Those are valid facts, but this is missing an underlying point: HN’s community is not concerned about this form of discrimination, so each time it crosses the front page, we see lots of threads about deregulation but few about the spectre of ethics raised by these acts. Ethics aren’t typically in-scope for HN unless the party harmed is either a for-profit corporation or a tech worker; since HN doesn’t as a community tend to openly self-identify with the fields of sex work, the ethical issues here are effectively out of scope here. One can imagine a different HN that gave the ethical threats to Others as much airtime as it gives to ethical threats to Self. I remain hopeful.
If only all moral objections had such plausible-deniability ready to promote disregarding them, we’d never have to teach or debate morality and ethical practices in tech at all!

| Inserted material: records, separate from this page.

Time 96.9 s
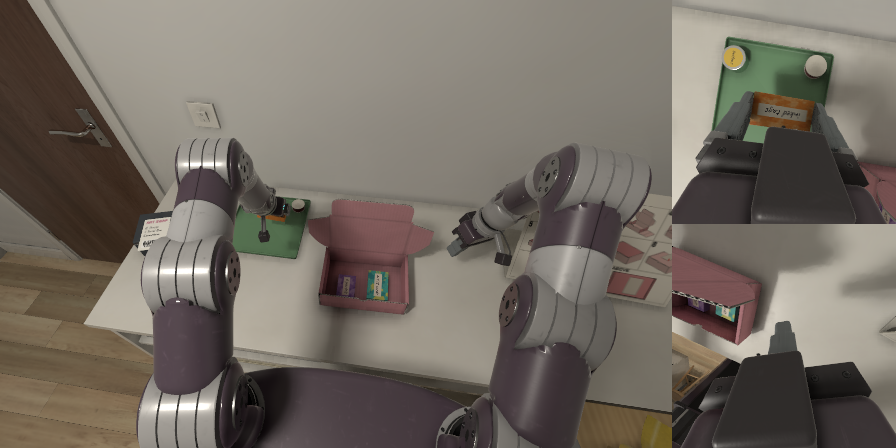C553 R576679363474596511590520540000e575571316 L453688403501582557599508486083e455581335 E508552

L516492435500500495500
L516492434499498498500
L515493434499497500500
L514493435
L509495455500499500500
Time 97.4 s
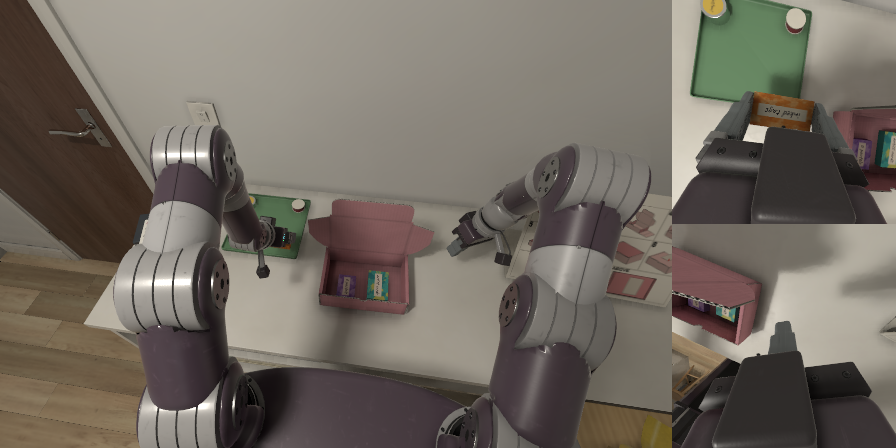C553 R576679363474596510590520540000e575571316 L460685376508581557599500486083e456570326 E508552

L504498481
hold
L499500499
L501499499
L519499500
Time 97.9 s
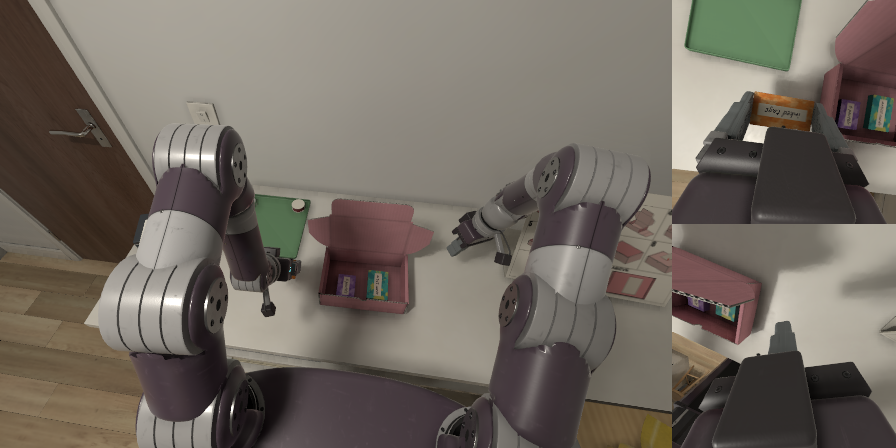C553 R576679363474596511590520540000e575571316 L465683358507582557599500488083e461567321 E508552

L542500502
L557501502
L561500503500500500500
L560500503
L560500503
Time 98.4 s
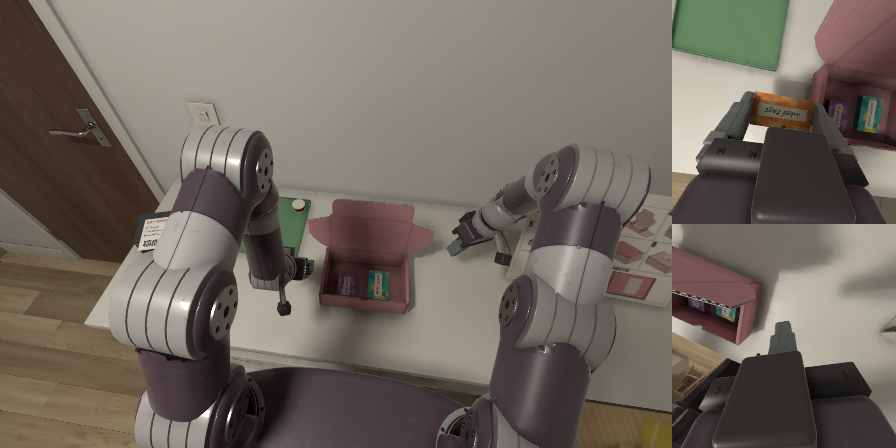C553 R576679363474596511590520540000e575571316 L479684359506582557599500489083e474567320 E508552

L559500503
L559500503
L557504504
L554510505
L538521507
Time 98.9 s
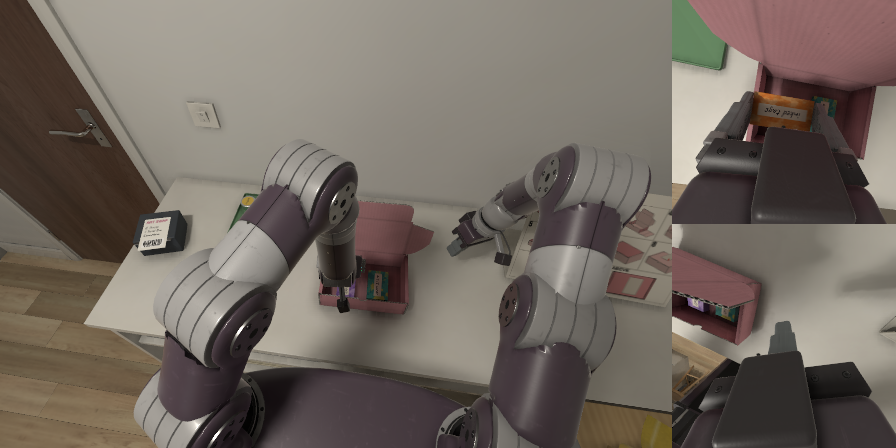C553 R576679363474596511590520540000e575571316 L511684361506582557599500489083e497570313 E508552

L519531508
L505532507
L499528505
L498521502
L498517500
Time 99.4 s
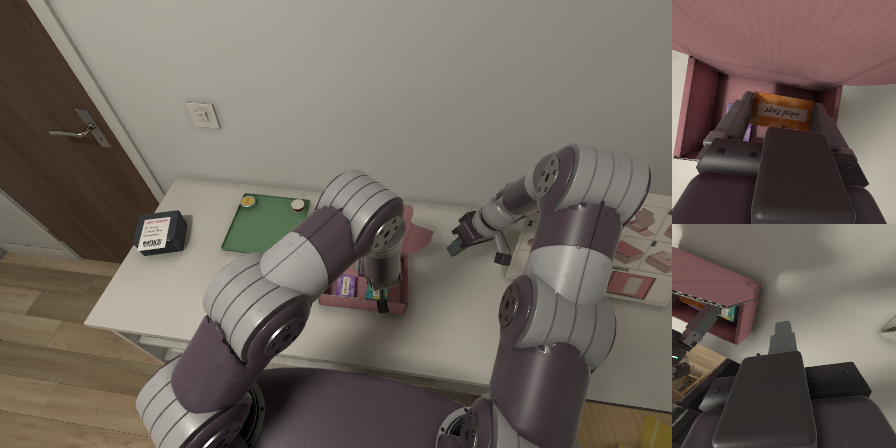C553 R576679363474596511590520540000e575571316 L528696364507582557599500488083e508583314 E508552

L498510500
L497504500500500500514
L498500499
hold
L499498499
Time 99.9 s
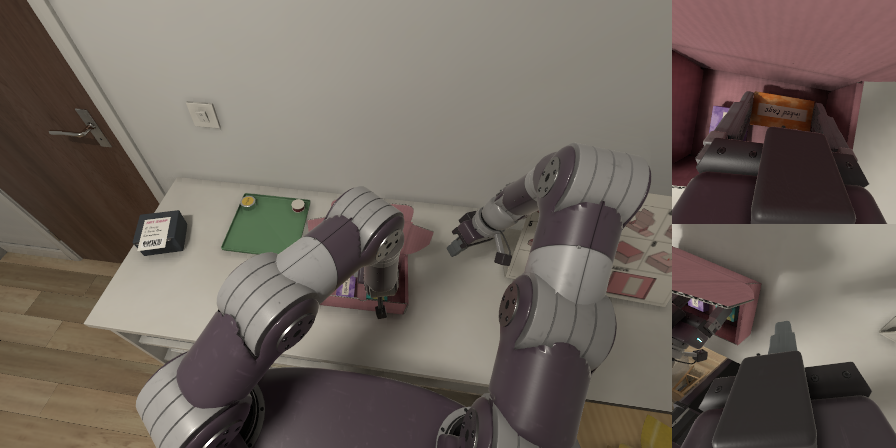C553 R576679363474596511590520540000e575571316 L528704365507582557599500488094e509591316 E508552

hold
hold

Fortunately, the core debate — should payment processors be required to provide service so long as the operator is cooperative with escrow and other such ‘avoid money going out the door fraudulently’ restrictions on high-chargeback enterprises? — remains a ‘brass ring’ desirable outcome of techno-libertarians and so the issue continues be fought about. (Even if it’s only indirectly a morality debate over sex products.)
This isn't responsive to anything I've written. It's not in any sense a moral debate over sex products. It's a practical debate over how expensive it is to underwrite transactions in these markets. The people involved in making those payments work are extending credit.